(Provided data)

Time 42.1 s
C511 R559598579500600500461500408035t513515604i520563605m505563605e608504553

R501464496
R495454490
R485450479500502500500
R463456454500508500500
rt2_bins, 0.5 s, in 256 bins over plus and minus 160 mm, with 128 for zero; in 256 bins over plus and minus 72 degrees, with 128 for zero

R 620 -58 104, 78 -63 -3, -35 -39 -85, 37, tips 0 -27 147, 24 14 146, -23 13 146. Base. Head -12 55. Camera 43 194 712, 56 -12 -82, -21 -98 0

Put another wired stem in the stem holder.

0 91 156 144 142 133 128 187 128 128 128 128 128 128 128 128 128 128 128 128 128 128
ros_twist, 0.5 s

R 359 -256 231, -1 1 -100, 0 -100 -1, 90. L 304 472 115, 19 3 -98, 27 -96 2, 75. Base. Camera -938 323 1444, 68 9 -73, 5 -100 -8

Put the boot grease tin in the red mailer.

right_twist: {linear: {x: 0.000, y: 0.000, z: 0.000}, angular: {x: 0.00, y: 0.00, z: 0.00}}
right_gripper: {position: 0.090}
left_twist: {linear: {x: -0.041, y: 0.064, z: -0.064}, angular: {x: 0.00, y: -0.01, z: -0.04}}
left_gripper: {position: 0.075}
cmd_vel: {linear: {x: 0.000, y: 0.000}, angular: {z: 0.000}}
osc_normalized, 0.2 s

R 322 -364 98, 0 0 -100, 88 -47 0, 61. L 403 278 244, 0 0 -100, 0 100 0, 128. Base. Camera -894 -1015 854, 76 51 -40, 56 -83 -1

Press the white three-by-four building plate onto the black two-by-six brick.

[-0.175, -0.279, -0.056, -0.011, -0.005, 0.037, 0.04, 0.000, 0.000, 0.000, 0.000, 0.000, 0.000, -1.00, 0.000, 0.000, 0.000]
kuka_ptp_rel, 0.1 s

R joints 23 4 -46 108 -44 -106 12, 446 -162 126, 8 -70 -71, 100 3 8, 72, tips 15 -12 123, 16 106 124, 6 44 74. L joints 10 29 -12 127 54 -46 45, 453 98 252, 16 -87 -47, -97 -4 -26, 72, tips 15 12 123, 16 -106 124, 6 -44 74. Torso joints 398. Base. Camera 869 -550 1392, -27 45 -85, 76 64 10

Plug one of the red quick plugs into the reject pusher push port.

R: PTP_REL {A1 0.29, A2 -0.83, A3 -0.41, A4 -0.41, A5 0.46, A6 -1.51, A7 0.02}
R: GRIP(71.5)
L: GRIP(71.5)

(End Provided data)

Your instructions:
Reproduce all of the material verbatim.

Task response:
Time 42.1 s
C511 R559598579500600500461500408035t513515604i520563605m505563605e608504553

R501464496
R495454490
R485450479500502500500
R463456454500508500500
rt2_bins, 0.5 s, in 256 bins over plus and minus 160 mm, with 128 for zero; in 256 bins over plus and minus 72 degrees, with 128 for zero

R 620 -58 104, 78 -63 -3, -35 -39 -85, 37, tips 0 -27 147, 24 14 146, -23 13 146. Base. Head -12 55. Camera 43 194 712, 56 -12 -82, -21 -98 0

Put another wired stem in the stem holder.

0 91 156 144 142 133 128 187 128 128 128 128 128 128 128 128 128 128 128 128 128 128
ros_twist, 0.5 s

R 359 -256 231, -1 1 -100, 0 -100 -1, 90. L 304 472 115, 19 3 -98, 27 -96 2, 75. Base. Camera -938 323 1444, 68 9 -73, 5 -100 -8

Put the boot grease tin in the red mailer.

right_twist: {linear: {x: 0.000, y: 0.000, z: 0.000}, angular: {x: 0.00, y: 0.00, z: 0.00}}
right_gripper: {position: 0.090}
left_twist: {linear: {x: -0.041, y: 0.064, z: -0.064}, angular: {x: 0.00, y: -0.01, z: -0.04}}
left_gripper: {position: 0.075}
cmd_vel: {linear: {x: 0.000, y: 0.000}, angular: {z: 0.000}}
osc_normalized, 0.2 s

R 322 -364 98, 0 0 -100, 88 -47 0, 61. L 403 278 244, 0 0 -100, 0 100 0, 128. Base. Camera -894 -1015 854, 76 51 -40, 56 -83 -1

Press the white three-by-four building plate onto the black two-by-six brick.

[-0.175, -0.279, -0.056, -0.011, -0.005, 0.037, 0.04, 0.000, 0.000, 0.000, 0.000, 0.000, 0.000, -1.00, 0.000, 0.000, 0.000]
kuka_ptp_rel, 0.1 s

R joints 23 4 -46 108 -44 -106 12, 446 -162 126, 8 -70 -71, 100 3 8, 72, tips 15 -12 123, 16 106 124, 6 44 74. L joints 10 29 -12 127 54 -46 45, 453 98 252, 16 -87 -47, -97 -4 -26, 72, tips 15 12 123, 16 -106 124, 6 -44 74. Torso joints 398. Base. Camera 869 -550 1392, -27 45 -85, 76 64 10

Plug one of the red quick plugs into the reject pusher push port.

R: PTP_REL {A1 0.29, A2 -0.83, A3 -0.41, A4 -0.41, A5 0.46, A6 -1.51, A7 0.02}
R: GRIP(71.5)
L: GRIP(71.5)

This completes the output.